Philadelphia, who had won five of their last six games going into the break, was not only beating teams, they were beating some of the best in the league. Flyers general manager Ed Snider is just one of the many individuals who is not in favor of the stoppage of play, as multiple reports unveiled his disgust with the decision.
This leads to a very interesting topic. A bit tired? Yes. However, it still makes for good conversation. So, do teams, in this case the Flyers, benefit from the Olympic break? It’s obvious how the team activity is affected, but how do the Flyers benefit from some divisional foes playing over in Sochi?
Of the 147 players playing at Sochi from the NHL, 33 of them come over from Philadelphia’s division. That’s almost a quarter of the total players. Of the 33 players, seven of them are made up by New York Rangers players and seven are made up by Pittsburgh Penguins players, the only two teams ahead of Philadelphia in the divisional standings. Keep this in mind when reading how the Flyers will benefit.
The Scheduling is the first factor. It’s not the schedule itself that will benefit the Flyers, however; it’s the fatigue that comes with the schedule that will wear divisional foes down. The games are played at a more frequent pace in the Olympics, which means the players will be more tired when they return for NHL competition.
The second factor is the injury risk. While this applies to the Flyers as well, it could very well still benefit them in the end.
Finally, there’s no telling how the different lines and strategies of play could affect the players. Some players could come back to the NHL with Olympic habits, which in the end, could cost their teams the first few games back.

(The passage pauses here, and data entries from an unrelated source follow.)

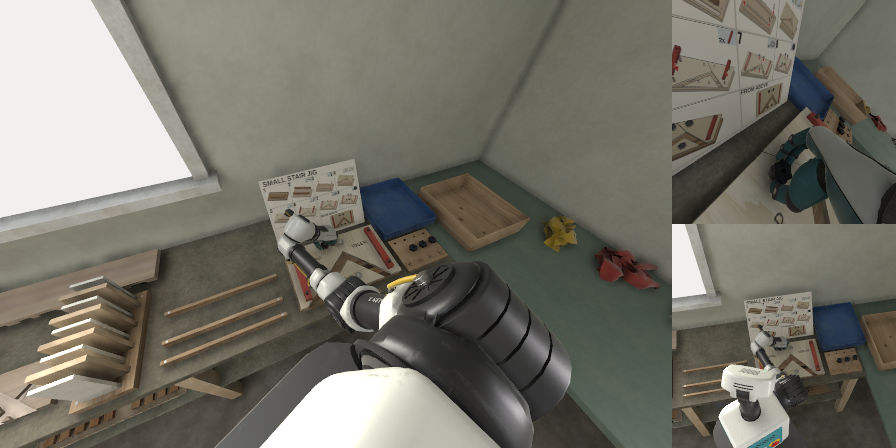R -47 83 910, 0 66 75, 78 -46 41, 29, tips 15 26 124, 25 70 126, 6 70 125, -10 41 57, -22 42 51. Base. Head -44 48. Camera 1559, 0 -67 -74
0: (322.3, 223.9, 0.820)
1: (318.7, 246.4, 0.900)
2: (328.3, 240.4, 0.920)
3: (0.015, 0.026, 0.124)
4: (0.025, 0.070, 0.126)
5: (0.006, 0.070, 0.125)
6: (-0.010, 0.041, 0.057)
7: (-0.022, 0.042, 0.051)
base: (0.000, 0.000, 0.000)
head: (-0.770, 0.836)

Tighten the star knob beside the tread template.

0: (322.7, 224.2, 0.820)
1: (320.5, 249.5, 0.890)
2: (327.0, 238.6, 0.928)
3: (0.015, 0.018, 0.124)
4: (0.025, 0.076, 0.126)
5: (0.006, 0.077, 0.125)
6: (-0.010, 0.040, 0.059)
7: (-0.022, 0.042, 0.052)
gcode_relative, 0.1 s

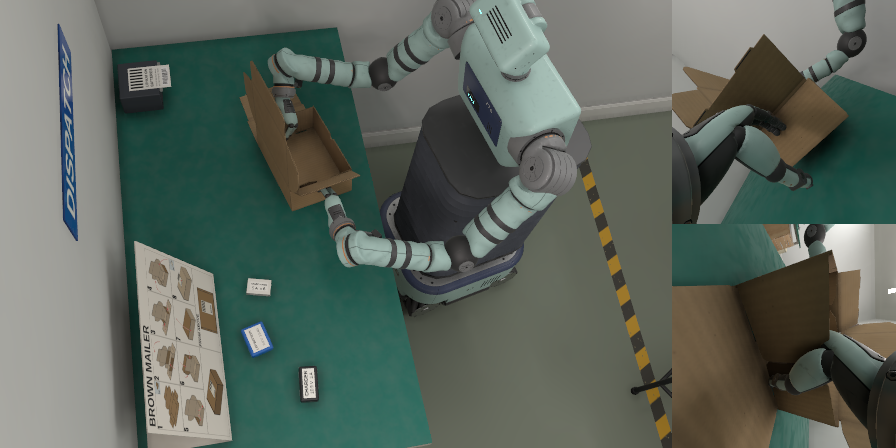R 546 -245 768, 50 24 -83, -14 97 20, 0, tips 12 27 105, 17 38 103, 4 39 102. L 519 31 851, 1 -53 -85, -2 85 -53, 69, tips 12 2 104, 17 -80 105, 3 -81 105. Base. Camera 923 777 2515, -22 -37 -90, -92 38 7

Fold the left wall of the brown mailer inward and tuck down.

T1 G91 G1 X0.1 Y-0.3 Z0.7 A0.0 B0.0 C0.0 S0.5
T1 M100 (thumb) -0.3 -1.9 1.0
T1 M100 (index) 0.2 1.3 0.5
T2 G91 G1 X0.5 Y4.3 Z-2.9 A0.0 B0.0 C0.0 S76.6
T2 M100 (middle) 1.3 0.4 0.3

The only downside to all of this is that most of the divisional foes playing at Sochi have been through this before, so they have a pretty good idea on how to prepare and react when coming back from long breaks. The average age of the 33 players is 28.
Luckily, Philadelphia only really has one player that could makes a serious run in the competition and that’s Kimmo Timonen, who’s playing for Team Finland. Timonen has been through this plenty of times, however, as he is five-time Olympic veteran.
Philadelphia will definitely be one of the fresher teams in the Metropolitan Division and Eastern Conference when NHL competition starts up again. Their first opponent coming back from the break will be the San Jose Sharks, a team that sent four players to Sochi, including starting Finland goalie Antti Niemi.